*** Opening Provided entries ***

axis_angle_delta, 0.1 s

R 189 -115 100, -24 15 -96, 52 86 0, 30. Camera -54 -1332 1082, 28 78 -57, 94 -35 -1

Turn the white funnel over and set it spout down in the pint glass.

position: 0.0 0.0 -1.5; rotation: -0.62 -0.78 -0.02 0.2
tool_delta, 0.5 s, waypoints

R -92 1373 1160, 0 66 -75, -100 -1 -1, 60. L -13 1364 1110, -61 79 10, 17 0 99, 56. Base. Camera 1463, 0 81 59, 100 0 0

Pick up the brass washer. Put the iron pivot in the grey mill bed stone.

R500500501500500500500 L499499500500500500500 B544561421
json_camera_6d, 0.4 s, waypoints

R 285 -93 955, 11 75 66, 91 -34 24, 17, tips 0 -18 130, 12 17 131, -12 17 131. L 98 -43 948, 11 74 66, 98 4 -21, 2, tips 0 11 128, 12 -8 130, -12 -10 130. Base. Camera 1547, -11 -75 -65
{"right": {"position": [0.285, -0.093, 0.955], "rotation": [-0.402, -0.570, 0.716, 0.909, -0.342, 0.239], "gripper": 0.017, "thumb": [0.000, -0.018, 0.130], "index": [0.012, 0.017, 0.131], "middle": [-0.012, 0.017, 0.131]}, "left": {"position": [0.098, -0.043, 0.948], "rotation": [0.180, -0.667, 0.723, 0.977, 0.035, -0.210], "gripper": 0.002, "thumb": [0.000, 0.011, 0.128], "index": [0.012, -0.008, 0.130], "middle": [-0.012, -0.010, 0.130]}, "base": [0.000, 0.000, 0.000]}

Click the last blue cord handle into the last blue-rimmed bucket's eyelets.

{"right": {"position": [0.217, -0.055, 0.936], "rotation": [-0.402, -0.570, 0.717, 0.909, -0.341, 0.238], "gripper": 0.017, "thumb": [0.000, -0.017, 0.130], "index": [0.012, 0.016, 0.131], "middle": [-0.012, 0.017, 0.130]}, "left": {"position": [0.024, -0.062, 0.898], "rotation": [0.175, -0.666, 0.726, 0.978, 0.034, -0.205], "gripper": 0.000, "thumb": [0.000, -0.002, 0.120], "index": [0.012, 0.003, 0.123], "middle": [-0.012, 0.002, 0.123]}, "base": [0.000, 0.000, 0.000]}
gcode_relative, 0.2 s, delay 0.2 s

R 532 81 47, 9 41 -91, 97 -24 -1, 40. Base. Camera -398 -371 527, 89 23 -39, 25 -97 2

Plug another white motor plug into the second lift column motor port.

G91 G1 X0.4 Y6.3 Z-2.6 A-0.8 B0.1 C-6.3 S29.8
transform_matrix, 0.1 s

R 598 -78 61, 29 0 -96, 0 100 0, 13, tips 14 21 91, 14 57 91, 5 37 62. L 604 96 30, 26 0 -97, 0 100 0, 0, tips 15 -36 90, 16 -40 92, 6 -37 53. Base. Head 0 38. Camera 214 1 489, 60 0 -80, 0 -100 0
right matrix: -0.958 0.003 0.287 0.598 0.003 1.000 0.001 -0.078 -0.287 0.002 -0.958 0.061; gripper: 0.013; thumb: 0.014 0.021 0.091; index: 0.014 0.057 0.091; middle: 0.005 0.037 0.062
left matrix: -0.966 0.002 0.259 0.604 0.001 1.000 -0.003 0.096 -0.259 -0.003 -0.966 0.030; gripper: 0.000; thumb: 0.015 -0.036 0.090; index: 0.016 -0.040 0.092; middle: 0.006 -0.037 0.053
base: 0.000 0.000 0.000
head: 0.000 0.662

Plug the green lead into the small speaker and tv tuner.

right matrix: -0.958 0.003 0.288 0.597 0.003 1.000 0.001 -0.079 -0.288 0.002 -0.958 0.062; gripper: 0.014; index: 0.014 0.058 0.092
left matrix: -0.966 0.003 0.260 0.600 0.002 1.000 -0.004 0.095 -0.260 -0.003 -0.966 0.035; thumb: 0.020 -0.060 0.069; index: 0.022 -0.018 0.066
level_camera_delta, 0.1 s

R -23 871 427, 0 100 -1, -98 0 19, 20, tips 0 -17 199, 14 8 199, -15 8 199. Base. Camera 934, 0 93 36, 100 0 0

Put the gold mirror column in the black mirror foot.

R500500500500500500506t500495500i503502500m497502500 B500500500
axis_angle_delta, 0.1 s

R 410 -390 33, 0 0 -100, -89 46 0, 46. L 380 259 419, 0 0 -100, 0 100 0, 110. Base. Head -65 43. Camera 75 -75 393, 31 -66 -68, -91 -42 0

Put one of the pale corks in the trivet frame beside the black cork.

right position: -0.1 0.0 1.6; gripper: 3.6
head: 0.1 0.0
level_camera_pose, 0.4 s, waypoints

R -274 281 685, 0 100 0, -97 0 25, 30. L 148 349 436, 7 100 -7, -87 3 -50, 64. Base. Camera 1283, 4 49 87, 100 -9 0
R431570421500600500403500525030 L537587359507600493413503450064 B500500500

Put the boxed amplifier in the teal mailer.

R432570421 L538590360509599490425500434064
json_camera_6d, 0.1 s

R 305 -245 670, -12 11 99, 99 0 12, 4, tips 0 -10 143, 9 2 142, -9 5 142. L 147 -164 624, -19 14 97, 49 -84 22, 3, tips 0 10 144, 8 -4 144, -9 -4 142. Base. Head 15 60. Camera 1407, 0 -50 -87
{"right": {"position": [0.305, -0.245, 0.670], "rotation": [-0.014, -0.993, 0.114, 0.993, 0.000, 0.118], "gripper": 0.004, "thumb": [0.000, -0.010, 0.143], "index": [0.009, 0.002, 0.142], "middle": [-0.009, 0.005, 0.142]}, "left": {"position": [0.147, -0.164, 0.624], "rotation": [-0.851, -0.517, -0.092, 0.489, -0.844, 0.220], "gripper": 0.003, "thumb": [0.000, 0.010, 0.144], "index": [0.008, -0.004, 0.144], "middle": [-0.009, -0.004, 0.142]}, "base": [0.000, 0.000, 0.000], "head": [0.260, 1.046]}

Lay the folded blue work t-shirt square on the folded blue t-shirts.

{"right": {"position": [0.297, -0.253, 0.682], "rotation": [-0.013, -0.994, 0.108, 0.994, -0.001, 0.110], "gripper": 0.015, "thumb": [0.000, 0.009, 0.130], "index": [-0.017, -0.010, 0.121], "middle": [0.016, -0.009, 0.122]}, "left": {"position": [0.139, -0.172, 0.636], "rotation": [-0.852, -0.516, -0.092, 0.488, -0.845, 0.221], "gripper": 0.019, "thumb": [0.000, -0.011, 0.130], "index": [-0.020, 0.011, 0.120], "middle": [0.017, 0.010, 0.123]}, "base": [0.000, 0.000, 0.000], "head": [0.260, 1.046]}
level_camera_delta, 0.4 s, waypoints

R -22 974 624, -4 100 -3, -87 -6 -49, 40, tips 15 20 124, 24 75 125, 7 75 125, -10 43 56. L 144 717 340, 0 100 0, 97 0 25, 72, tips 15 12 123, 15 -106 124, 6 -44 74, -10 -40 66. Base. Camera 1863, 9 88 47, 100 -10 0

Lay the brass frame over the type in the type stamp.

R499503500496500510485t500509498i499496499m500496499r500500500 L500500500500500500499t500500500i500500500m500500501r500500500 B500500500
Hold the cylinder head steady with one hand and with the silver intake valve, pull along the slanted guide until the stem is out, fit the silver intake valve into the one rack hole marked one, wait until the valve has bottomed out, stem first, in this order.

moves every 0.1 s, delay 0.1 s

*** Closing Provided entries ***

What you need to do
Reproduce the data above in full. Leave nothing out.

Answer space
axis_angle_delta, 0.1 s

R 189 -115 100, -24 15 -96, 52 86 0, 30. Camera -54 -1332 1082, 28 78 -57, 94 -35 -1

Turn the white funnel over and set it spout down in the pint glass.

position: 0.0 0.0 -1.5; rotation: -0.62 -0.78 -0.02 0.2
tool_delta, 0.5 s, waypoints

R -92 1373 1160, 0 66 -75, -100 -1 -1, 60. L -13 1364 1110, -61 79 10, 17 0 99, 56. Base. Camera 1463, 0 81 59, 100 0 0

Pick up the brass washer. Put the iron pivot in the grey mill bed stone.

R500500501500500500500 L499499500500500500500 B544561421
json_camera_6d, 0.4 s, waypoints

R 285 -93 955, 11 75 66, 91 -34 24, 17, tips 0 -18 130, 12 17 131, -12 17 131. L 98 -43 948, 11 74 66, 98 4 -21, 2, tips 0 11 128, 12 -8 130, -12 -10 130. Base. Camera 1547, -11 -75 -65
{"right": {"position": [0.285, -0.093, 0.955], "rotation": [-0.402, -0.570, 0.716, 0.909, -0.342, 0.239], "gripper": 0.017, "thumb": [0.000, -0.018, 0.130], "index": [0.012, 0.017, 0.131], "middle": [-0.012, 0.017, 0.131]}, "left": {"position": [0.098, -0.043, 0.948], "rotation": [0.180, -0.667, 0.723, 0.977, 0.035, -0.210], "gripper": 0.002, "thumb": [0.000, 0.011, 0.128], "index": [0.012, -0.008, 0.130], "middle": [-0.012, -0.010, 0.130]}, "base": [0.000, 0.000, 0.000]}

Click the last blue cord handle into the last blue-rimmed bucket's eyelets.

{"right": {"position": [0.217, -0.055, 0.936], "rotation": [-0.402, -0.570, 0.717, 0.909, -0.341, 0.238], "gripper": 0.017, "thumb": [0.000, -0.017, 0.130], "index": [0.012, 0.016, 0.131], "middle": [-0.012, 0.017, 0.130]}, "left": {"position": [0.024, -0.062, 0.898], "rotation": [0.175, -0.666, 0.726, 0.978, 0.034, -0.205], "gripper": 0.000, "thumb": [0.000, -0.002, 0.120], "index": [0.012, 0.003, 0.123], "middle": [-0.012, 0.002, 0.123]}, "base": [0.000, 0.000, 0.000]}
gcode_relative, 0.2 s, delay 0.2 s

R 532 81 47, 9 41 -91, 97 -24 -1, 40. Base. Camera -398 -371 527, 89 23 -39, 25 -97 2

Plug another white motor plug into the second lift column motor port.

G91 G1 X0.4 Y6.3 Z-2.6 A-0.8 B0.1 C-6.3 S29.8
transform_matrix, 0.1 s

R 598 -78 61, 29 0 -96, 0 100 0, 13, tips 14 21 91, 14 57 91, 5 37 62. L 604 96 30, 26 0 -97, 0 100 0, 0, tips 15 -36 90, 16 -40 92, 6 -37 53. Base. Head 0 38. Camera 214 1 489, 60 0 -80, 0 -100 0
right matrix: -0.958 0.003 0.287 0.598 0.003 1.000 0.001 -0.078 -0.287 0.002 -0.958 0.061; gripper: 0.013; thumb: 0.014 0.021 0.091; index: 0.014 0.057 0.091; middle: 0.005 0.037 0.062
left matrix: -0.966 0.002 0.259 0.604 0.001 1.000 -0.003 0.096 -0.259 -0.003 -0.966 0.030; gripper: 0.000; thumb: 0.015 -0.036 0.090; index: 0.016 -0.040 0.092; middle: 0.006 -0.037 0.053
base: 0.000 0.000 0.000
head: 0.000 0.662

Plug the green lead into the small speaker and tv tuner.

right matrix: -0.958 0.003 0.288 0.597 0.003 1.000 0.001 -0.079 -0.288 0.002 -0.958 0.062; gripper: 0.014; index: 0.014 0.058 0.092
left matrix: -0.966 0.003 0.260 0.600 0.002 1.000 -0.004 0.095 -0.260 -0.003 -0.966 0.035; thumb: 0.020 -0.060 0.069; index: 0.022 -0.018 0.066
level_camera_delta, 0.1 s

R -23 871 427, 0 100 -1, -98 0 19, 20, tips 0 -17 199, 14 8 199, -15 8 199. Base. Camera 934, 0 93 36, 100 0 0

Put the gold mirror column in the black mirror foot.

R500500500500500500506t500495500i503502500m497502500 B500500500
axis_angle_delta, 0.1 s

R 410 -390 33, 0 0 -100, -89 46 0, 46. L 380 259 419, 0 0 -100, 0 100 0, 110. Base. Head -65 43. Camera 75 -75 393, 31 -66 -68, -91 -42 0

Put one of the pale corks in the trivet frame beside the black cork.

right position: -0.1 0.0 1.6; gripper: 3.6
head: 0.1 0.0
level_camera_pose, 0.4 s, waypoints

R -274 281 685, 0 100 0, -97 0 25, 30. L 148 349 436, 7 100 -7, -87 3 -50, 64. Base. Camera 1283, 4 49 87, 100 -9 0
R431570421500600500403500525030 L537587359507600493413503450064 B500500500

Put the boxed amplifier in the teal mailer.

R432570421 L538590360509599490425500434064
json_camera_6d, 0.1 s

R 305 -245 670, -12 11 99, 99 0 12, 4, tips 0 -10 143, 9 2 142, -9 5 142. L 147 -164 624, -19 14 97, 49 -84 22, 3, tips 0 10 144, 8 -4 144, -9 -4 142. Base. Head 15 60. Camera 1407, 0 -50 -87
{"right": {"position": [0.305, -0.245, 0.670], "rotation": [-0.014, -0.993, 0.114, 0.993, 0.000, 0.118], "gripper": 0.004, "thumb": [0.000, -0.010, 0.143], "index": [0.009, 0.002, 0.142], "middle": [-0.009, 0.005, 0.142]}, "left": {"position": [0.147, -0.164, 0.624], "rotation": [-0.851, -0.517, -0.092, 0.489, -0.844, 0.220], "gripper": 0.003, "thumb": [0.000, 0.010, 0.144], "index": [0.008, -0.004, 0.144], "middle": [-0.009, -0.004, 0.142]}, "base": [0.000, 0.000, 0.000], "head": [0.260, 1.046]}

Lay the folded blue work t-shirt square on the folded blue t-shirts.

{"right": {"position": [0.297, -0.253, 0.682], "rotation": [-0.013, -0.994, 0.108, 0.994, -0.001, 0.110], "gripper": 0.015, "thumb": [0.000, 0.009, 0.130], "index": [-0.017, -0.010, 0.121], "middle": [0.016, -0.009, 0.122]}, "left": {"position": [0.139, -0.172, 0.636], "rotation": [-0.852, -0.516, -0.092, 0.488, -0.845, 0.221], "gripper": 0.019, "thumb": [0.000, -0.011, 0.130], "index": [-0.020, 0.011, 0.120], "middle": [0.017, 0.010, 0.123]}, "base": [0.000, 0.000, 0.000], "head": [0.260, 1.046]}
level_camera_delta, 0.4 s, waypoints

R -22 974 624, -4 100 -3, -87 -6 -49, 40, tips 15 20 124, 24 75 125, 7 75 125, -10 43 56. L 144 717 340, 0 100 0, 97 0 25, 72, tips 15 12 123, 15 -106 124, 6 -44 74, -10 -40 66. Base. Camera 1863, 9 88 47, 100 -10 0

Lay the brass frame over the type in the type stamp.

R499503500496500510485t500509498i499496499m500496499r500500500 L500500500500500500499t500500500i500500500m500500501r500500500 B500500500
Hold the cylinder head steady with one hand and with the silver intake valve, pull along the slanted guide until the stem is out, fit the silver intake valve into the one rack hole marked one, wait until the valve has bottomed out, stem first, in this order.

moves every 0.1 s, delay 0.1 s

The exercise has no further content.